Although the stigma of mental illness persists, more employers are recognizing the need to help their teams stay well in the workplace.

From left, Clive assistant fire chief Clayton Garcia, a military vet, and fire chief Rick Row work with psychologist Paul Ascheman to boost the mental well-being of the department’s staff.

Writer: Barbara Dietrich Boose
Photographer: Duane Tinkey

Within six months in 2019, three of Clayton Garcia’s former military colleagues, including a commanding officer, took their own lives. He still felt close to the men since his two deployments as a Navy medic in Iraq more than 10 years earlier. Shaken, he contacted another friend he’d served with.

“I asked him, ‘Would you call me if you were considering suicide?’ He said, ‘No way, I would just do it,’” recalls Garcia, assistant chief of the Clive Fire Department. “Being in a fire service, I’ve run a lot of suicide calls. What bothers me the most is how happy people can seem to be, but inside they’re a wreck. All they needed was an opportunity to talk with someone about their problem.”

According to the National Alliance for Mental Illness (NAMI), in 2020 1 in 4 American adults—up from 1 in 5 in 2019—struggled with a mental health issue, but only about half received treatment. In the workplace, people may be especially reluctant to disclose they have mental health issues or ask for help because of the persistent negative stigma that accompanies mental illness and its potential harmful consequences, such as perceptions they can’t do the work, aren’t worthy of advancement, or are strange, weak or even dangerous.

“The worst phrase ever invented is ‘It’s all in your head,’ because that implies mental illness is not real, but made up—a dramatized version of reality. It’s the result of weakness or personality defect or lack of faith,” says Peggy Huppert, executive director of NAMI Iowa. “Unfortunately, many Americans believe those things, but none of them are true. Mental illness is a very real illness, just like any other.”

Garcia wanted to help his fellow Clive firefighters get past that self-stigma.
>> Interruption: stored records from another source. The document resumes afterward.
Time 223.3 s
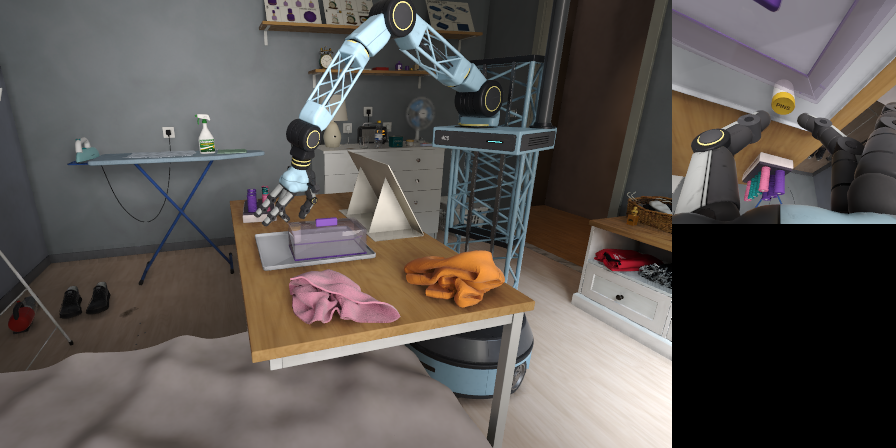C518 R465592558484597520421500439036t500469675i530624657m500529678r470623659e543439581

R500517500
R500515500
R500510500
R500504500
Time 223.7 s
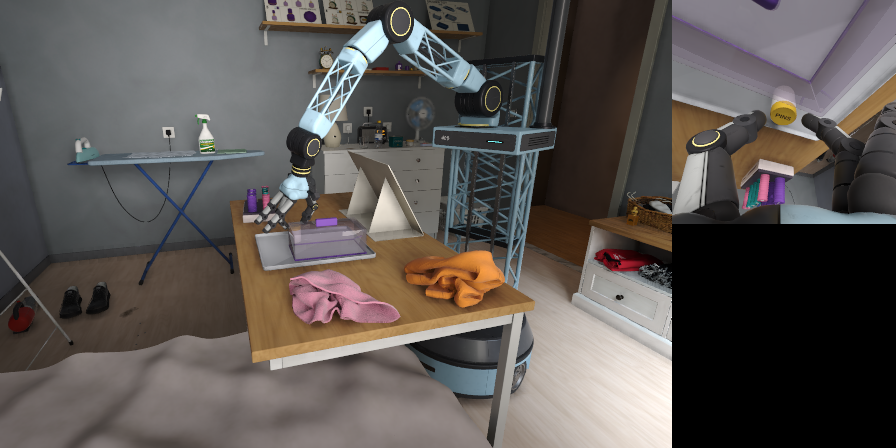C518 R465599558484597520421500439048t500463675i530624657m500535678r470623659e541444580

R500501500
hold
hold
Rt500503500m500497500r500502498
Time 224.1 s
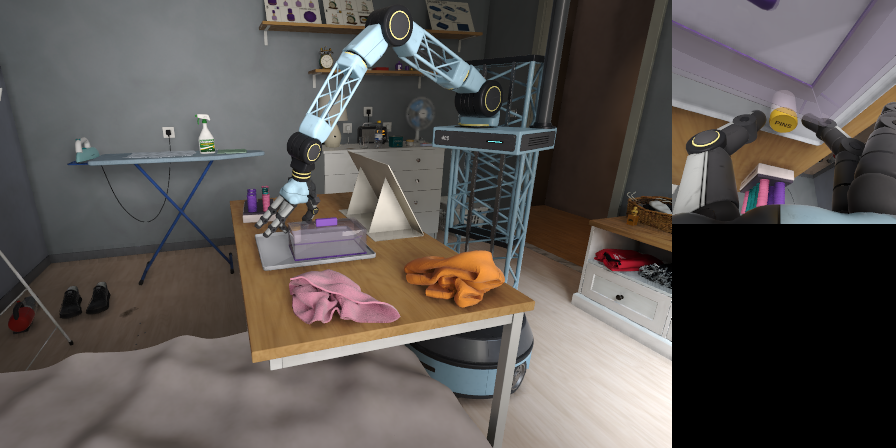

He worked with Clive Fire Chief Rick Roe and Paul Ascheman, a Des Moines licensed psychologist at Psychology Associates, to create a peer support team in early 2020 that department members can turn to after they experience trauma. In addition, to “take having to ask for help out of the equation,” Garcia championed a program, which began in early 2021, to require the 45 members of the department to have a onehour, one-on-one meeting with Ascheman once a year. They also can talk to him anytime they feel the need.

“Initially, there were a ton of questions—‘Is my job in jeopardy?’ That’s why we call it a proactive annual check-in, which is a huge difference from having a mental evaluation,” Garcia says. “It has absolutely no bearing on employment and is strictly confidential. In no way can the annual check-in get back to the department. On a Thursday and Friday, we have the appointments with Dr. Paul posted on the board. That made the program incredibly visible and normal. We took the hurdle out.”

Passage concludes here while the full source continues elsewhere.